In a proof of the Riesz representation theorem, I saw the following argument concerning the isometry ($H$ is a Hilbert space and $H^{*}$ its topological dual) :
Take $\varphi\in H^{*}$. There exists $y\in H$ such that $\varphi(x) = \langle x,y\rangle$ $\forall x\in H$. Then by Cauchy-Schwartz we have $\lvert \varphi(x)\rvert = \lvert\langle x,y\rangle\rvert\leq\lVert x\rVert_{H}\lVert y\rVert_{H}$ which implies $\lVert \varphi\rVert\leq\lVert y\rVert_{H} $
Is this follows by the fact that $\lVert \varphi\rVert = sup_{x\neq 0_{H}}\frac{\lvert\varphi(x)\rvert}{\lVert x\rVert_{H}}$ ? Which is the norm I have naturally considered when trying to prove this inequality.
If yes, is the result only true for this specific norm on $H^{*}$ ? Thank you
Yes, the inequality $\lVert \varphi \rVert_{H^*} \leq \lVert y \rVert_H$ follows from the definition of the (canonical) dual norm: $$ \lVert \varphi \rVert_{H^*} = \sup \left\{ \frac{|\varphi(x)|}{\lVert x \rVert } \; : \; x \in X, x \neq 0 \right\}$$ and from the Cauchy-Schwartz inequality, as you have noticed.

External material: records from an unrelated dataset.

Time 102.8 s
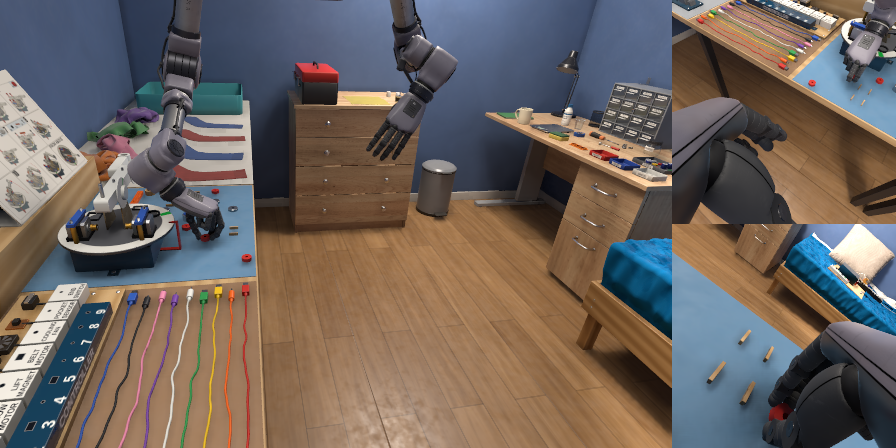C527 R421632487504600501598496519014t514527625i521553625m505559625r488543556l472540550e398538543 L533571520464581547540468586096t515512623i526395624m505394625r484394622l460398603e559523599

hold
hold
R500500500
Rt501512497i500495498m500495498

This holds for this specific norm: the dual norm on $H^*$ (which can also be shown to be induced by an inner product, thus turning $H^*$ into an Hilbert space).

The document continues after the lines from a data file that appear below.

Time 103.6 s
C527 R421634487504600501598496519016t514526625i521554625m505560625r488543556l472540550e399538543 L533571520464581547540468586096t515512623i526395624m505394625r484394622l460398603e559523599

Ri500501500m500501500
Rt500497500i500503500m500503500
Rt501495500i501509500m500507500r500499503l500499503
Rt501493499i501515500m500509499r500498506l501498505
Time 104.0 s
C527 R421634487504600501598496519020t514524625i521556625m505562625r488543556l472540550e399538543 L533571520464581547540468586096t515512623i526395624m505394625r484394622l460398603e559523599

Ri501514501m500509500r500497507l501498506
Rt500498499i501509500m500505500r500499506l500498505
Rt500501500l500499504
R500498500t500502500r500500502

Actually, under these same hypotheses, you have the equality $\lVert \varphi \rVert_{H^*} = \lVert y \rVert_H$, implying that the map $H \to H^*$ implicitely given by the theorem is an isometry (this is usually the second part of the statement of the Riesz representation Theorem).